Il est toujours coûteux d’avoir raison avant les autres. Michel Rocard en a payé le prix. Longtemps candidat préféré des Français, il ne réussit finalement jamais à s’imposer face à François Mitterrand pour mener la gauche au pouvoir. Au moment où les hommages se succèdent après sa disparition, je voudrais insister sur ce qui m’a le plus marqué chez lui : sa capacité au rassemblement.
Michel Rocard était un homme d’état d’exception. Anti-colonialiste convaincu, ministre intègre ayant démissionné après l’instauration de la proportionnelle aux élections législatives en 1986, il fut le seul premier ministre socialiste à avoir pratiqué l’ouverture avec plusieurs ministres centristes dans son gouvernement.

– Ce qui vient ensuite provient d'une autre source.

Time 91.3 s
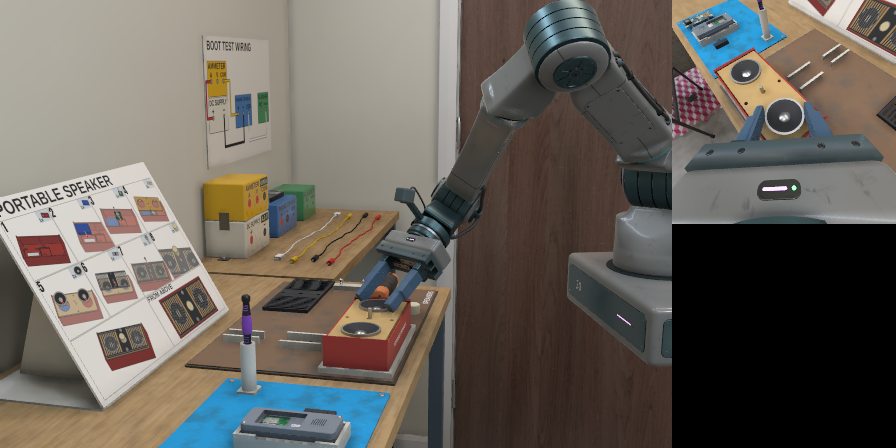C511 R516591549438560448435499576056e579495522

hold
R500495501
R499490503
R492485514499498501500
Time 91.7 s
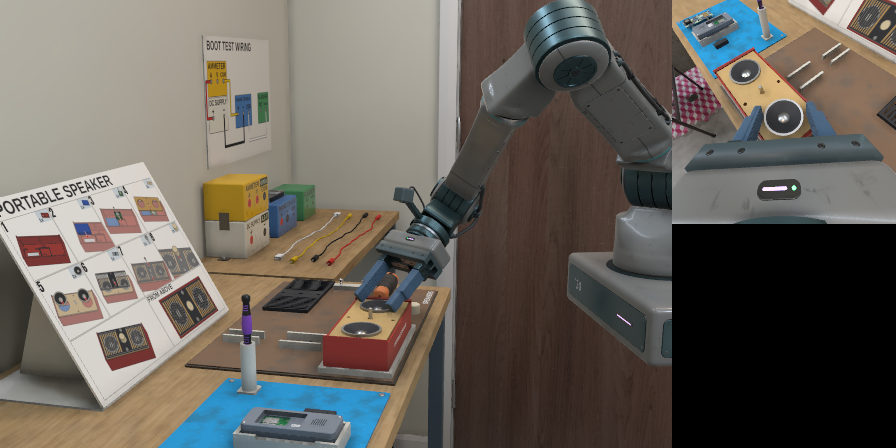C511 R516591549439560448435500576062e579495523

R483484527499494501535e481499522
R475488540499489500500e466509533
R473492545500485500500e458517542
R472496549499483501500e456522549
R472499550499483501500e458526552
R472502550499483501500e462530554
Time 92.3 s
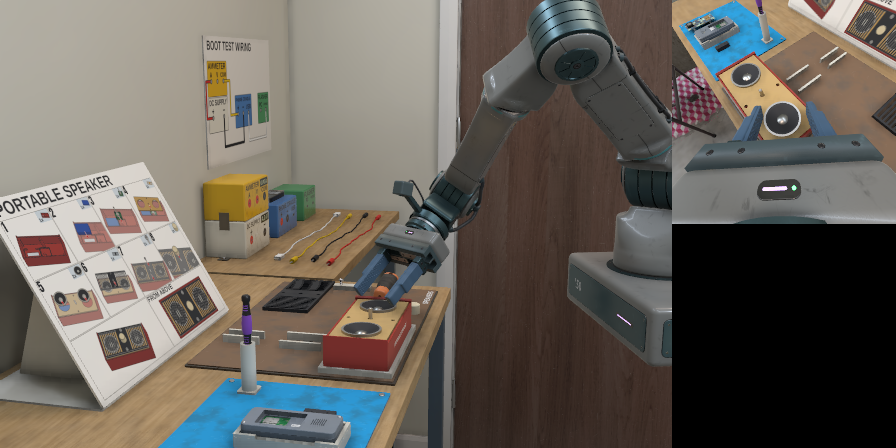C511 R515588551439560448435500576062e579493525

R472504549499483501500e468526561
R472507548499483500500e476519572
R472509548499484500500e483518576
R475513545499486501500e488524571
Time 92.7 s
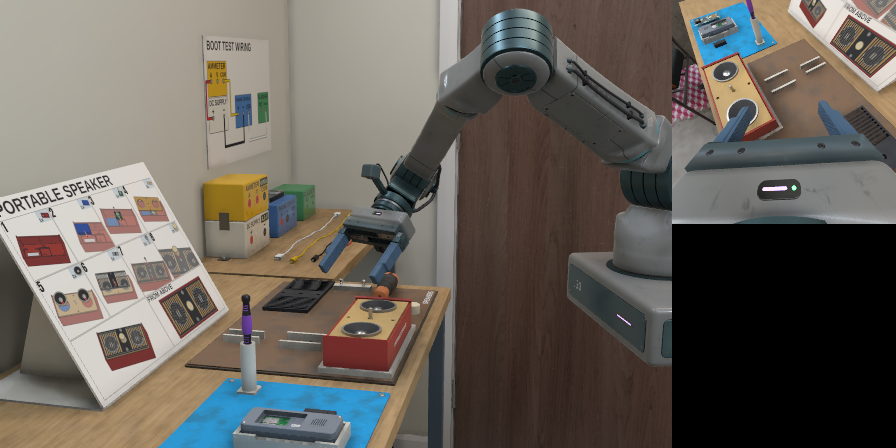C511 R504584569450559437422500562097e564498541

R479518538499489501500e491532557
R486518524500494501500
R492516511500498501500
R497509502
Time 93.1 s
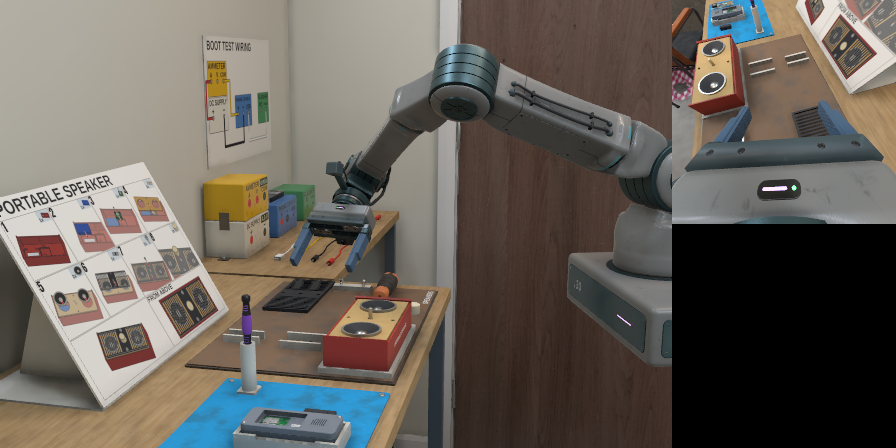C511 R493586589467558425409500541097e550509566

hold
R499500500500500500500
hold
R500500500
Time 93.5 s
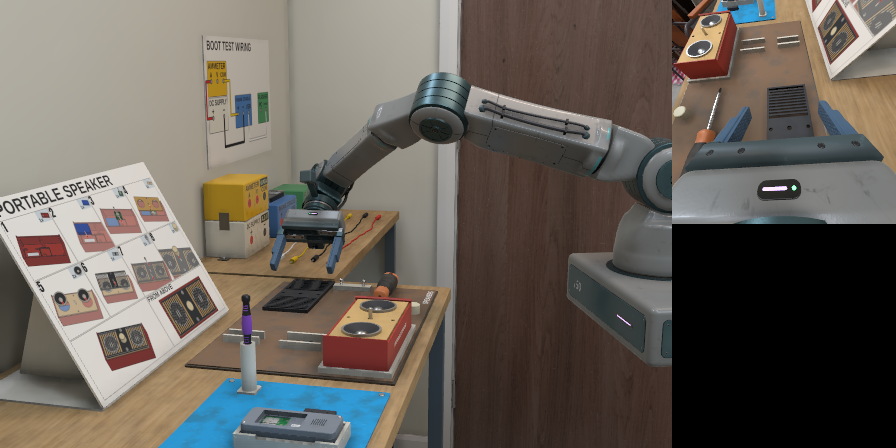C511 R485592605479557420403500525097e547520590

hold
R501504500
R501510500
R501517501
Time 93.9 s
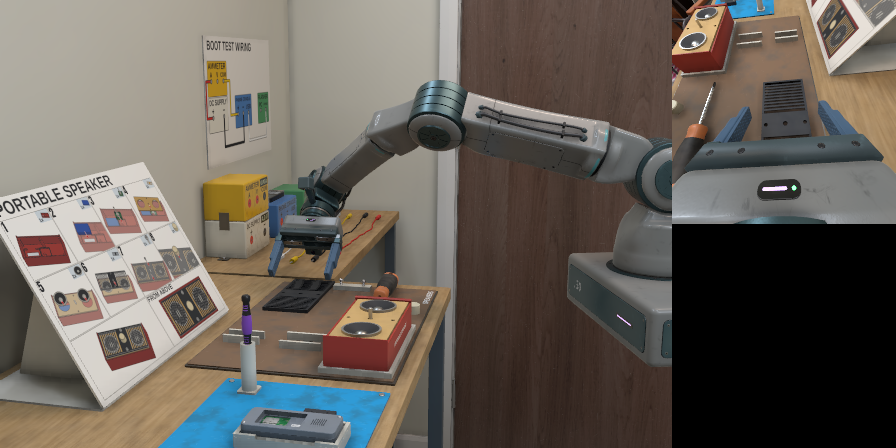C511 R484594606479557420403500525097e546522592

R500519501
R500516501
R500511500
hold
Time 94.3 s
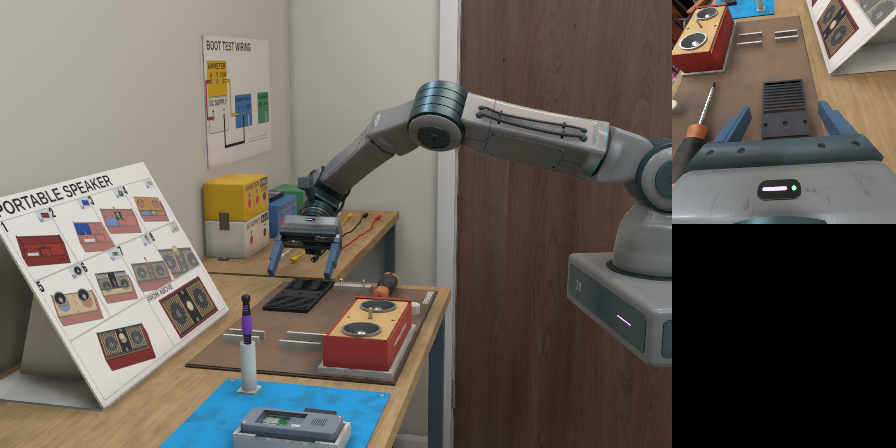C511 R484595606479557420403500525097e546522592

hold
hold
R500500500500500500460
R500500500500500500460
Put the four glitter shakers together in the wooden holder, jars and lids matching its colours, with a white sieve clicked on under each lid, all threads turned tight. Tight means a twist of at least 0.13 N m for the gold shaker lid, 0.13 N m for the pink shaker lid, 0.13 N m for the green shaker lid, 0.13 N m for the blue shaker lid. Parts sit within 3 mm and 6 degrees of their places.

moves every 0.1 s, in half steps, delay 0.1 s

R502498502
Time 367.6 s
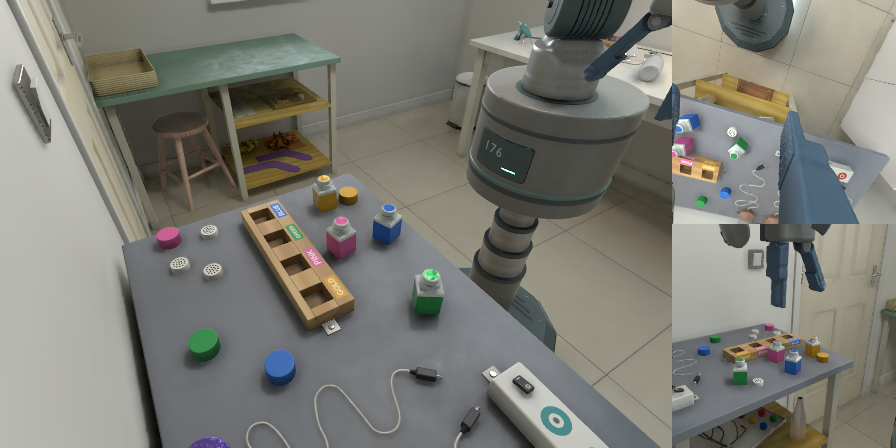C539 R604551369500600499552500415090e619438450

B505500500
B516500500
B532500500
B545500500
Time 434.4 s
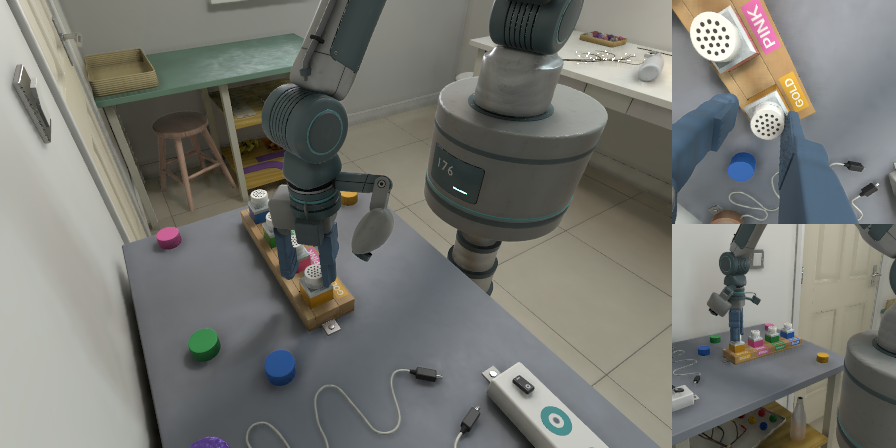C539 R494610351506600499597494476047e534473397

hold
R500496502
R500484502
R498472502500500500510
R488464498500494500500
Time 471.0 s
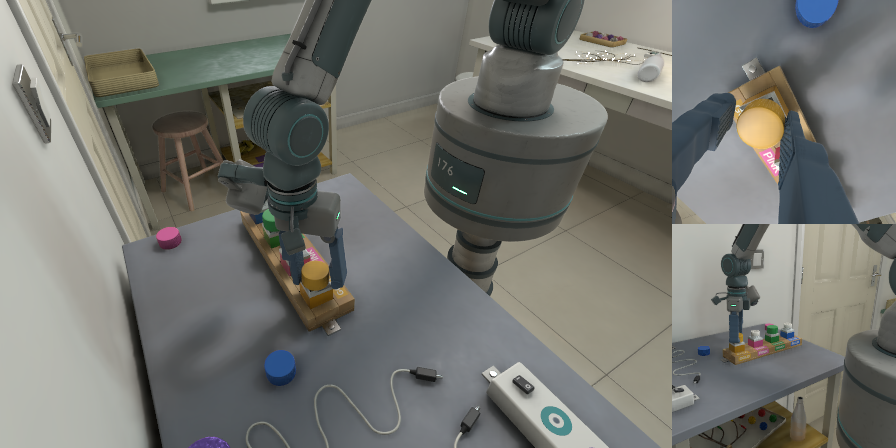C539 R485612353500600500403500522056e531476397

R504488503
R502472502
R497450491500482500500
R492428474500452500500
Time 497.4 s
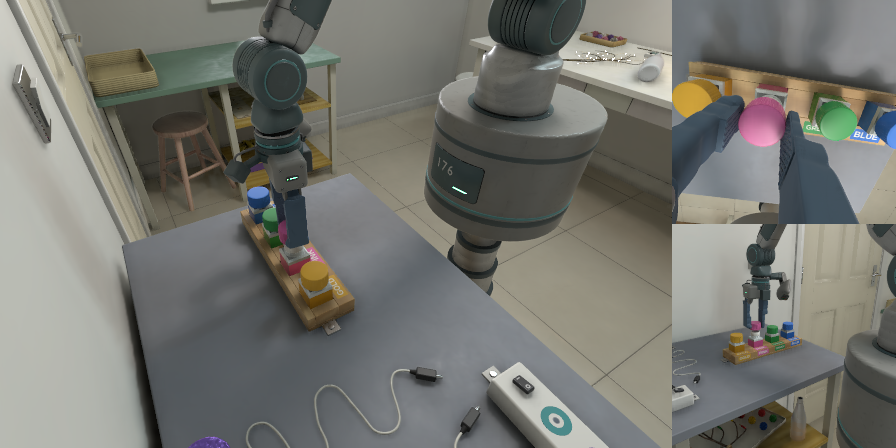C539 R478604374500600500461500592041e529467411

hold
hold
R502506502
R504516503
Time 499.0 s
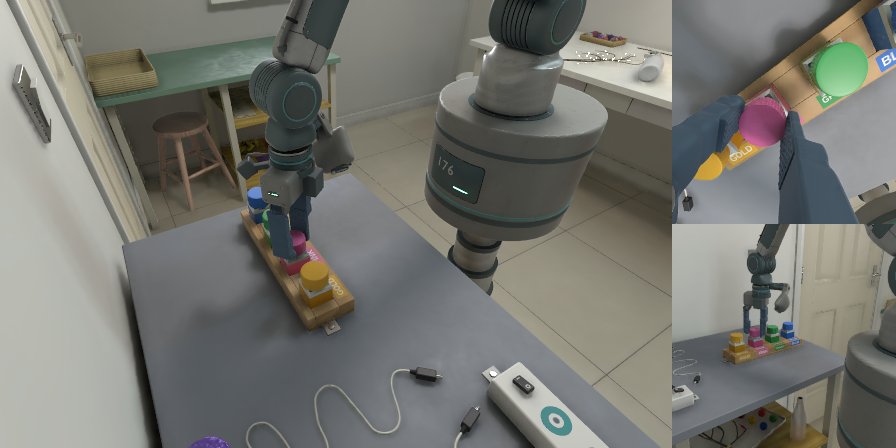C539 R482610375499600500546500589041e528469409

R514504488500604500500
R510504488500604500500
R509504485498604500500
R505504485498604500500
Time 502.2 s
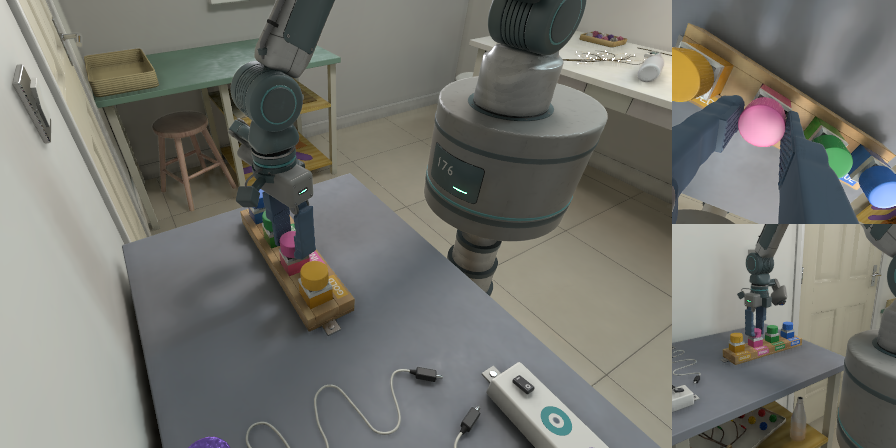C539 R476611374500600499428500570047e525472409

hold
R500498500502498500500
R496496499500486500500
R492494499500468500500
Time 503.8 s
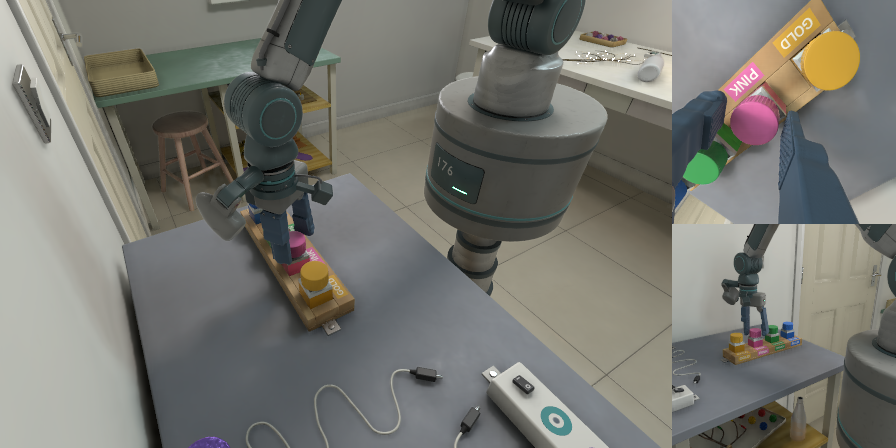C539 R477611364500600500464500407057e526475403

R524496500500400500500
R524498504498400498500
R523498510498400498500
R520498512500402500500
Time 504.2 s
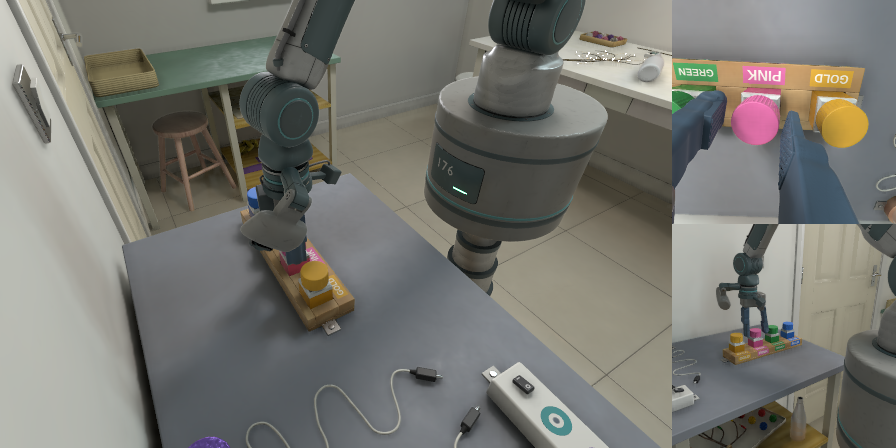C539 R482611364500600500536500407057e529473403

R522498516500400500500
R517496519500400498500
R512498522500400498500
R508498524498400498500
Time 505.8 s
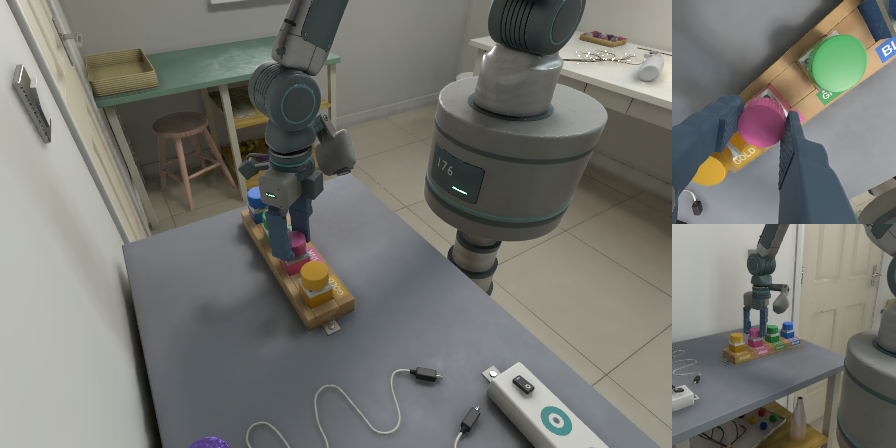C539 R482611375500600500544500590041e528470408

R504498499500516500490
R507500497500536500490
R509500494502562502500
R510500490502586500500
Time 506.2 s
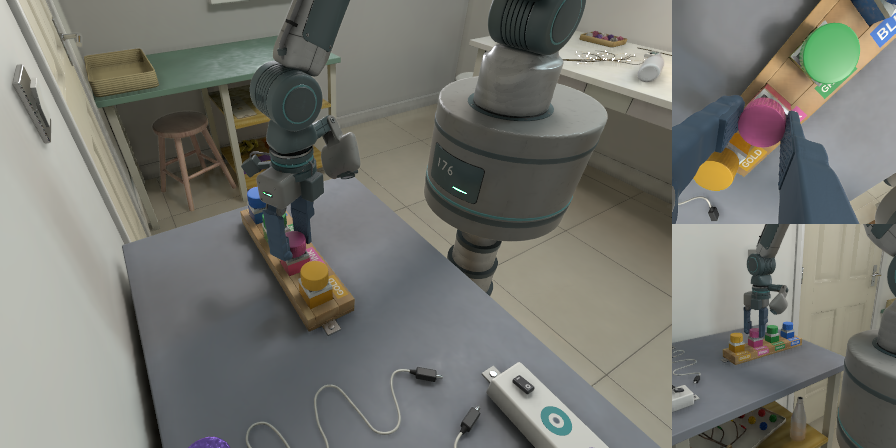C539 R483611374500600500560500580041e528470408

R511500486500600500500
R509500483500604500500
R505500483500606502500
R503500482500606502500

Partisan d’une deuxième gauche, réformiste et ouverte tout en étant exigeant sur les convictions, il est à l’origine de la décentralisation avec le contrat de plan Etat-région, mais aussi de la création d’un revenu minimum pour les demandeurs d’emploi en fin de droits. Européen convaincu, il continua jusqu’au bout à plaider en faveur d’un projet d’avenir commun. A l’heure où la nécessité de rassembler toutes les bonnes volontés autour de valeurs communes d’humanisme anime particulièrement notre société, je fais partie de ceux qui plaident pour cette union politique, au niveau national comme sur le plan local.
Michel Rocard a ouvert la voie pour ce chemin, à nous d’en avoir la volonté.